At the conclusion of “A First for Friends,” consumers are invited to continue the conversation on social media using #OpinionsWelcome.
Since the inception of the campaign, thousands of people worldwide have shared their opinions in YouTube comments, Twitter exchanges, Instagram and Facebook posts and through the Laphroaig website. “Everyone likes to be heard,” Schnettler stresses. “The freedom of expression that the campaign embraces is appealing to our fans and foes alike and fosters the organic debate that Laphroaig’s divisive flavor naturally welcomes.”
“The days when a brand shouts down from a pedestal are long gone,” Saunders adds, pointing out that all the back and forth inspires people to try Laphroaig for themselves.
As for how much longer Laphroaig will rely on the #OpinionsWelcome campaign, “If the campaign can deliver the strategic and tactical tasks of the day, then it continues,” Saunders says. “We feel that as long as there are ideas bursting forth, and we can be sure that they are still relevant and disruptive, which they need to be in a category dominated by big brands and big budgets, then there is a valid place for #OpinionsWelcome to play.”

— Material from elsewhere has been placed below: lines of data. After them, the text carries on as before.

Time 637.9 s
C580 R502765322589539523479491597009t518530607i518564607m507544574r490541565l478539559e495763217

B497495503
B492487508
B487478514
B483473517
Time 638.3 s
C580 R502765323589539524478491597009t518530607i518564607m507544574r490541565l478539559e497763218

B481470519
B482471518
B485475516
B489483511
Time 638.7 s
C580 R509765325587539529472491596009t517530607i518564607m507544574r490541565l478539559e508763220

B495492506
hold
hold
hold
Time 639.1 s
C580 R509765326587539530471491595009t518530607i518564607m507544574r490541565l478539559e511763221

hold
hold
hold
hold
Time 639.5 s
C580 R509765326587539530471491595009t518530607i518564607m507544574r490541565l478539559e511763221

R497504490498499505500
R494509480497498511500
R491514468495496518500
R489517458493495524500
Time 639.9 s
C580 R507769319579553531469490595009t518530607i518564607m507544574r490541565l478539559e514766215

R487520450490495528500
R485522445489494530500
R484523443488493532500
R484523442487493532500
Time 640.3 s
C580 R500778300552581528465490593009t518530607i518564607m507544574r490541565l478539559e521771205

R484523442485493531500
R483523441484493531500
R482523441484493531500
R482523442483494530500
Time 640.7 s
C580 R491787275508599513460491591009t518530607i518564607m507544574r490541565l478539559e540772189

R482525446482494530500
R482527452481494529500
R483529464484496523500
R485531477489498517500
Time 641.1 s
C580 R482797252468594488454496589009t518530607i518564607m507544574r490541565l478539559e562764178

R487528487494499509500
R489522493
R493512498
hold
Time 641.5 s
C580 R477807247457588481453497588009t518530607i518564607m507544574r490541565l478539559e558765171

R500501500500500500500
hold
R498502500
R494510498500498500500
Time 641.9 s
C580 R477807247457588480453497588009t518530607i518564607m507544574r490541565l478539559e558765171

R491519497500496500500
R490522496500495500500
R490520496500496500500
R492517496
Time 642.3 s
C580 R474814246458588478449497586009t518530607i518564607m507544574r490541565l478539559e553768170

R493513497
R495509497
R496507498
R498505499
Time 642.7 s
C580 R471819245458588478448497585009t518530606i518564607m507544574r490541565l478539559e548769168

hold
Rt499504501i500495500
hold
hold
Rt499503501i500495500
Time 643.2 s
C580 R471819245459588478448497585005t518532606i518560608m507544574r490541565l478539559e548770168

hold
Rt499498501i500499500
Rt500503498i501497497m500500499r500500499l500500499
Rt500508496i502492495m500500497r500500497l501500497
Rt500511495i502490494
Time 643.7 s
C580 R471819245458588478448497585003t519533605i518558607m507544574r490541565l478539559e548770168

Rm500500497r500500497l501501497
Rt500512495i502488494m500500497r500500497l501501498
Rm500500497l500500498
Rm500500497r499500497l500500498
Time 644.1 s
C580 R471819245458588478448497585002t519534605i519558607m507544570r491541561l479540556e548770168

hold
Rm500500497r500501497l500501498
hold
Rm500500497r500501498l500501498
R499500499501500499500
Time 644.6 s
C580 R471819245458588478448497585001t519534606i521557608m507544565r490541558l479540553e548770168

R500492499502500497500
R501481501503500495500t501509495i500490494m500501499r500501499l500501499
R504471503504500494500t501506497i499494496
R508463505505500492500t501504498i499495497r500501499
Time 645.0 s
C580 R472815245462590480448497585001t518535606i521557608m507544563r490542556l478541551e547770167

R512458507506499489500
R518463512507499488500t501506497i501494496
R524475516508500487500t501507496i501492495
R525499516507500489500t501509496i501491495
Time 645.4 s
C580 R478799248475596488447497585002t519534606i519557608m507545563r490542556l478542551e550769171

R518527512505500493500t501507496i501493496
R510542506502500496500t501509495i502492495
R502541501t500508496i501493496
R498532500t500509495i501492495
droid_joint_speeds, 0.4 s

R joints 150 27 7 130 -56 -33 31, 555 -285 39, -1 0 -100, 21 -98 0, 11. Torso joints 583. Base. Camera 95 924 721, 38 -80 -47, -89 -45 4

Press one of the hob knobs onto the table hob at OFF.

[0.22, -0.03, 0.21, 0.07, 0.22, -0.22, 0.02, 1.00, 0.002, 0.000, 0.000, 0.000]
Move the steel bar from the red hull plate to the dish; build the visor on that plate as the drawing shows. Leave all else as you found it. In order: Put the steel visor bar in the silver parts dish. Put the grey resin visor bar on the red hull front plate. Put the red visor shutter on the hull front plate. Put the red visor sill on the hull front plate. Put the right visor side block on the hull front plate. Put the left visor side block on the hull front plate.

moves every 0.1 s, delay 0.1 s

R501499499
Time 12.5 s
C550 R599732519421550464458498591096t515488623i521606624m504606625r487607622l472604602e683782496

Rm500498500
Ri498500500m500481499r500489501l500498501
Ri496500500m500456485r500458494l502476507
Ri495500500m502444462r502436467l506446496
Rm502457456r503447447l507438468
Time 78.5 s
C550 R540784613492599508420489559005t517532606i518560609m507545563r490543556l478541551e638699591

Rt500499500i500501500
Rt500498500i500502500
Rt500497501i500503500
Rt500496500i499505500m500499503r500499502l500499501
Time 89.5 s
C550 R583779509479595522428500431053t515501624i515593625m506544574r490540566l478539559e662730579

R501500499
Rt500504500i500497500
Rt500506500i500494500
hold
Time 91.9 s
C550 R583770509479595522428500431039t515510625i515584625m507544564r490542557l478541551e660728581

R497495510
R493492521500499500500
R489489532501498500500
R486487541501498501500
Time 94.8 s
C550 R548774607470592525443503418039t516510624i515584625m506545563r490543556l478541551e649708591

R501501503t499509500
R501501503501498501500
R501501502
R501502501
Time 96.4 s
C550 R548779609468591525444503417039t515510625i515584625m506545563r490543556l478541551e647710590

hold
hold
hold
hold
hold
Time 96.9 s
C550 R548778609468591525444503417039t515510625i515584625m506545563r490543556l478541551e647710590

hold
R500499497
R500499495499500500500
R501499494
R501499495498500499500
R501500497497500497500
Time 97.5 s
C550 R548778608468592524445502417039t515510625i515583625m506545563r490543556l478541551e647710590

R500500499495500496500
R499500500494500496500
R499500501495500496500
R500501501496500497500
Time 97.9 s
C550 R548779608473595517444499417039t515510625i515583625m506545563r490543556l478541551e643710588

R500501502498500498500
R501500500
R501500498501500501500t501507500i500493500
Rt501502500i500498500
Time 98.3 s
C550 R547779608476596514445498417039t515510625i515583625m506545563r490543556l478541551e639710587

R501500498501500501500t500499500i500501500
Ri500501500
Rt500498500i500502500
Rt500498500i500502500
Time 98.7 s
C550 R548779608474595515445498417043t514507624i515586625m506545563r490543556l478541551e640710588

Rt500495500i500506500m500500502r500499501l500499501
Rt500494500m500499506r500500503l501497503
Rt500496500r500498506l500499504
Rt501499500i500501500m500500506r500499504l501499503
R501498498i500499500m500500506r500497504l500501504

“The challenges of selling drinks to consumers today are many—an increasingly competitive marketplace, boutique and craft brands taking on the might of the big beasts, the move to healthier lifestyles, the premiumization revolution, the need for transparency of process and commitment to sustainability, a more and more brand-savvy crowd. It’s not easy out there,” Saunders says.
Brands like Laphroaig can stand out if they “stay true to themselves and find a way to engage that is truly distinctive and resonant—not just what you want to say, or what you think the consumer wants to hear.”